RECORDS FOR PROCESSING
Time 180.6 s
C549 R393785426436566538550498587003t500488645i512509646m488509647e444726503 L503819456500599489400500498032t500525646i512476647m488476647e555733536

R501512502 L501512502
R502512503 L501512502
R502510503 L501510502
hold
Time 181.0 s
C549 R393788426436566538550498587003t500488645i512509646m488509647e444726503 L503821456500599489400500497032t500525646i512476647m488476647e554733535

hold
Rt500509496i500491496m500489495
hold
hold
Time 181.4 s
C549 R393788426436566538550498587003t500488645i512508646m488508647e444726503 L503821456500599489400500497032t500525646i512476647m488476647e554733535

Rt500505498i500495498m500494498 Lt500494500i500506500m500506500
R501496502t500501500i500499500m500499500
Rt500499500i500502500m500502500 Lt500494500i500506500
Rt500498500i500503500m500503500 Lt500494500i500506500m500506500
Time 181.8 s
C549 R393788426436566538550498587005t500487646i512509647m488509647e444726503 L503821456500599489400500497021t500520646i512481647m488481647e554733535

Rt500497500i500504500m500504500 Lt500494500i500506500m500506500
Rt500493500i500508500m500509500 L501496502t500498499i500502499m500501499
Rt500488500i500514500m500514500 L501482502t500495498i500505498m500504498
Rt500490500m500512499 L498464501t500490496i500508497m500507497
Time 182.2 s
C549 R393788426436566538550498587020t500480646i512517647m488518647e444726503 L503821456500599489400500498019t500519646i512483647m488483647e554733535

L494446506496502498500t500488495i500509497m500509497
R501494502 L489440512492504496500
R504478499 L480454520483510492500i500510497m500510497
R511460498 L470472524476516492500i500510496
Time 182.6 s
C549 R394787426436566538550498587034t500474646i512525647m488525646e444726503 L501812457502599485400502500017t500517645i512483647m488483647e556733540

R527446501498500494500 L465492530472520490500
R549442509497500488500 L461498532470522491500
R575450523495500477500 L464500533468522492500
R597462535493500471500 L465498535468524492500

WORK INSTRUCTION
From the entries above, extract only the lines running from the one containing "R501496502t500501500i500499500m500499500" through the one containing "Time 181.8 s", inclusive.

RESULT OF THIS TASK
R501496502t500501500i500499500m500499500
Rt500499500i500502500m500502500 Lt500494500i500506500
Rt500498500i500503500m500503500 Lt500494500i500506500m500506500
Time 181.8 s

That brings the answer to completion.